Mystery book possibly by David Attenborough? Gerald Durrell?
March 5, 2024 4:17 PM   Subscribe

I distinctly remember reading a book about a British man going to another country, to find animals, possibly for a zoo. What book was I reading?

Here's what I remember:
The author was a British man, a genuinely nice person with a great love for animals and other people. The book was possibly written in the 60's or 70's, and detailed his adventures going to ... some other distant country (Papua New Guinea?) where he persuaded some local men to take him to a place where they had seen the animals he wanted. On the long trek there, the men made up songs, and the British man listened because he was in the process of trying to learn their language. At some point the British man broke into their song with his own verse, with the language mangled and hilarious, and everybody thought it was funny.

I really thought this was in _People of Paradise_ by David Attenborough, but that's not the right book. Any ideas?
posted by Vatnesine to Pets & Animals (9 answers total)
 
Could it be "Last Chance to See" by Douglas Adams?
posted by heatherlogan at 4:19 PM on March 5


Response by poster: I should have mentioned that this was non-fiction, sorry.
posted by Vatnesine at 4:40 PM on March 5


"Last Chance to See" is definitely nonfiction. But there's no singing in it.
posted by zadcat at 4:46 PM on March 5 [1 favorite]


I don't remember any of Durrell's books being set in PNG, but there were some extremely daft anecdotes from his time in Cameroon, and this might have been one of them
posted by scruss at 5:11 PM on March 5 [1 favorite]

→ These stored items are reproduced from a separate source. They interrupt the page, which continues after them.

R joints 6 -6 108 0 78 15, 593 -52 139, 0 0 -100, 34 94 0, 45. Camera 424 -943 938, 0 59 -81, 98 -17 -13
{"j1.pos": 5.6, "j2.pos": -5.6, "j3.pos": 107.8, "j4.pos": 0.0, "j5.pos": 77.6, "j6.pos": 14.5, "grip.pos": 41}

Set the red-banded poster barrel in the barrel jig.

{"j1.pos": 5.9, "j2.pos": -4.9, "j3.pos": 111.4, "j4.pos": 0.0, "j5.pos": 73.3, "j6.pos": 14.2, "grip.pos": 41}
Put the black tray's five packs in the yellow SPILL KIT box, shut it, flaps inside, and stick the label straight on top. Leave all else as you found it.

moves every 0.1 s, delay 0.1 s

Could it be Gerald Durrell's "A Zoo in my Luggage"? Although this review doesn't mention the song incident you describe, it recounts a lot of other parts of the book that might trigger some recognition (or confirm that it isn't the right one).
posted by Athanassiel at 5:18 PM on March 5 [2 favorites]

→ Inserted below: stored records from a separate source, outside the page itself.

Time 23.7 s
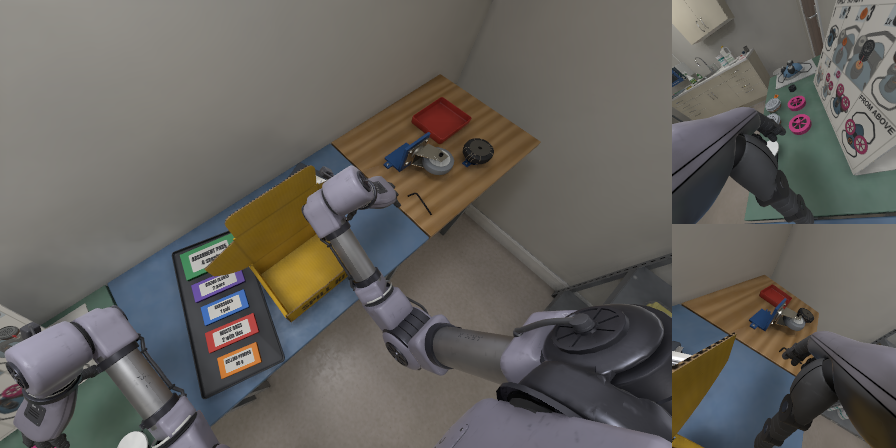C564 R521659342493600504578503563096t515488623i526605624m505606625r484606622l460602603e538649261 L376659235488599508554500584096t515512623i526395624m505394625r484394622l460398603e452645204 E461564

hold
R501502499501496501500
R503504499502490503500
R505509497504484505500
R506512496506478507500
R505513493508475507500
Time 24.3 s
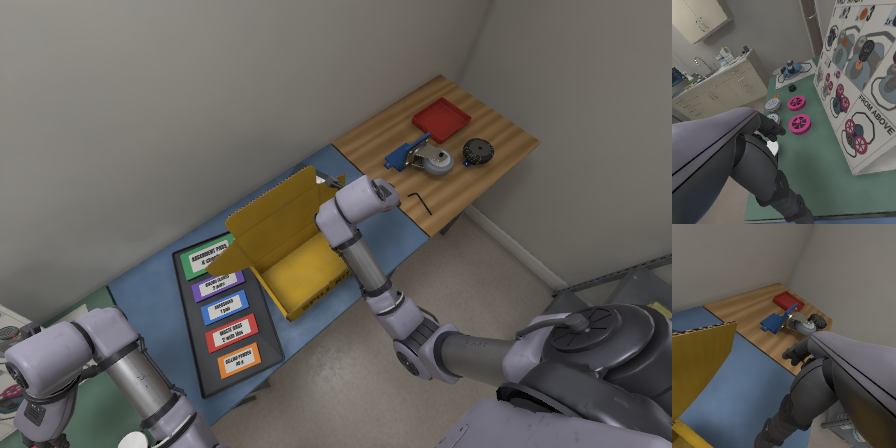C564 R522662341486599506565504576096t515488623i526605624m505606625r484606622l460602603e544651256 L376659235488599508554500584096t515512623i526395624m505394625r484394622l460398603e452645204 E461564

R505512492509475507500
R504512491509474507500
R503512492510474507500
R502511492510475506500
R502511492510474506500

This story is definitely David Attenborough.

The verse he made up was something like "I ate (bland staple food in the region) yesterday. I ate (bland food) today. And I'm definitely going to be eating (bland food) tomorrow"

It's from his first autobiography, but he wrote more than one version so I'm unsure of the title. Possibly Zoo Quest.
posted by Zumbador at 7:58 PM on March 5 [3 favorites]


Gerald Durrell did indeed visit most distant countries in this era - and also wrote about them. His Wikipedia page lists those visits and the books he wrote from each. Durrell and David Attenborough were on many of the same expeditions in this era - and you can hear Attenborough talking about those experiences here. - my money would be on "Catch Me A Colobus" about a trip to Siera Leone
posted by rongorongo at 9:36 PM on March 5 [3 favorites]


Best answer: Yes, I found the passage.

This is from the book Zoo Quest, the chapter "The Painted Cliff" and is about Attenborough's trip to Guyana.

Screenshot of a page from Google books

It's a fantastic book.
posted by Zumbador at 6:48 AM on March 6 [5 favorites]


Response by poster: This is fascinating to me because Zumbador absolutely nailed it, but the passage doesn't sound the way I remember, the title doesn't sound familiar, and none of the book cover designs look familiar at all. I have no idea when I read this or how out of everything I didn't remember I managed to hold on to the idea that David Attenborough wrote it. This is a great example to me of the mutatibility of my own memory.

Also - the Ask Metafilter ability to find a book/movie within 24 hours of being given even the tiniest clue continues to be astounding.

Also also - I'm looking around for this book because now I need to own it so I can read it again and see what else I've forgotten.